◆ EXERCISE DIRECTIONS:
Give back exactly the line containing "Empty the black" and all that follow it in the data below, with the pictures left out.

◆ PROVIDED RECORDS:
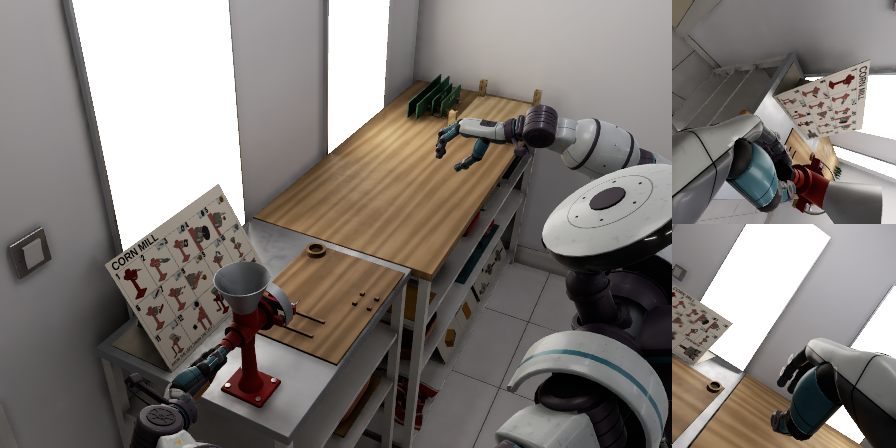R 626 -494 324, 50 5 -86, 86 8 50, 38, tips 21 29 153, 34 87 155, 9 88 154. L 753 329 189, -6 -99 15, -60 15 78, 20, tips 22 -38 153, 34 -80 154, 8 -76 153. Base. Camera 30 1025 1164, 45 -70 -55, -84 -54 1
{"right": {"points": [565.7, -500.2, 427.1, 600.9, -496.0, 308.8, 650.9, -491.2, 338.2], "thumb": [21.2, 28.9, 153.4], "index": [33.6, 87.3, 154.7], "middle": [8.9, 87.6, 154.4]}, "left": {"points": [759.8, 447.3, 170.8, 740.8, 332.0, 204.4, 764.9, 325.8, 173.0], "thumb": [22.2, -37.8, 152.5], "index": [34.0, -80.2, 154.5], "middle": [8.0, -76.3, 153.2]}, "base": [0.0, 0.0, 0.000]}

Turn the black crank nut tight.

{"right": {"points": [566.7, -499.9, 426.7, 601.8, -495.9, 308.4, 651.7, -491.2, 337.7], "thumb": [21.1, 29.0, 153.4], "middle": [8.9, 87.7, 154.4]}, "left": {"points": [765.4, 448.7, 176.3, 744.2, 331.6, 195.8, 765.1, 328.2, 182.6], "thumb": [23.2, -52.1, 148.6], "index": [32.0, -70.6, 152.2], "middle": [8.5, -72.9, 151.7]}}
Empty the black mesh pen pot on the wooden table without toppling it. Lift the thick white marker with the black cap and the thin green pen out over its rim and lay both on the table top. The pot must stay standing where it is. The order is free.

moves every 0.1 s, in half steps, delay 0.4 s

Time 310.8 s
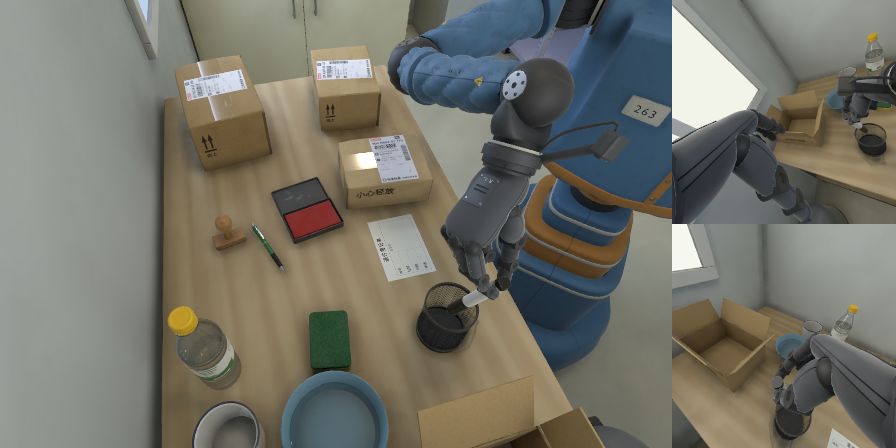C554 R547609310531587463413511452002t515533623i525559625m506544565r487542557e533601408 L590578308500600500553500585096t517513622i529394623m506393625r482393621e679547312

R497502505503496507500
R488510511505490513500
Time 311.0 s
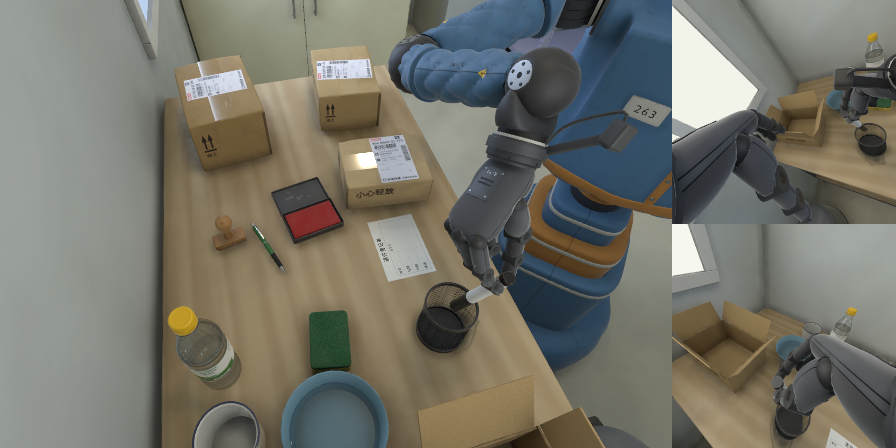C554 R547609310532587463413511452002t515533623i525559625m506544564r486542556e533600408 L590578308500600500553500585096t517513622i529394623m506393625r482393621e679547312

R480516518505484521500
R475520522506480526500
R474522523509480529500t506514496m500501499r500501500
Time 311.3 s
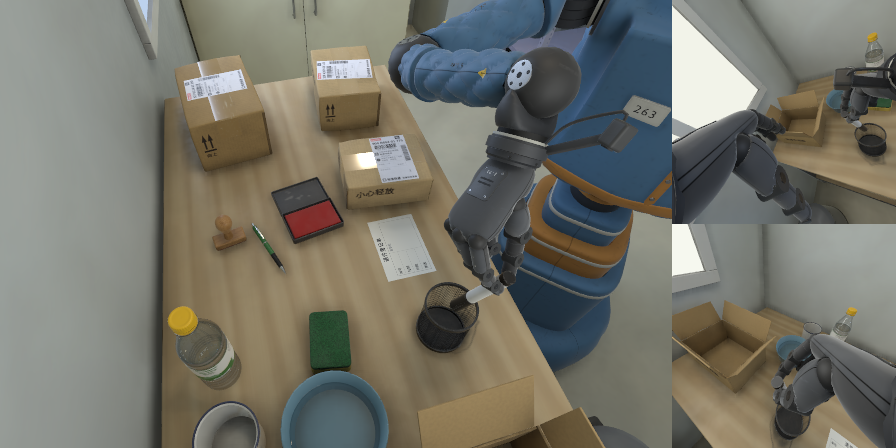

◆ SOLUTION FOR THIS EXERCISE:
Empty the black mesh pen pot on the wooden table without toppling it. Lift the thick white marker with the black cap and the thin green pen out over its rim and lay both on the table top. The pot must stay standing where it is. The order is free.

moves every 0.1 s, in half steps, delay 0.4 s

Time 310.8 s
C554 R547609310531587463413511452002t515533623i525559625m506544565r487542557e533601408 L590578308500600500553500585096t517513622i529394623m506393625r482393621e679547312

R497502505503496507500
R488510511505490513500
Time 311.0 s
C554 R547609310532587463413511452002t515533623i525559625m506544564r486542556e533600408 L590578308500600500553500585096t517513622i529394623m506393625r482393621e679547312

R480516518505484521500
R475520522506480526500
R474522523509480529500t506514496m500501499r500501500
Time 311.3 s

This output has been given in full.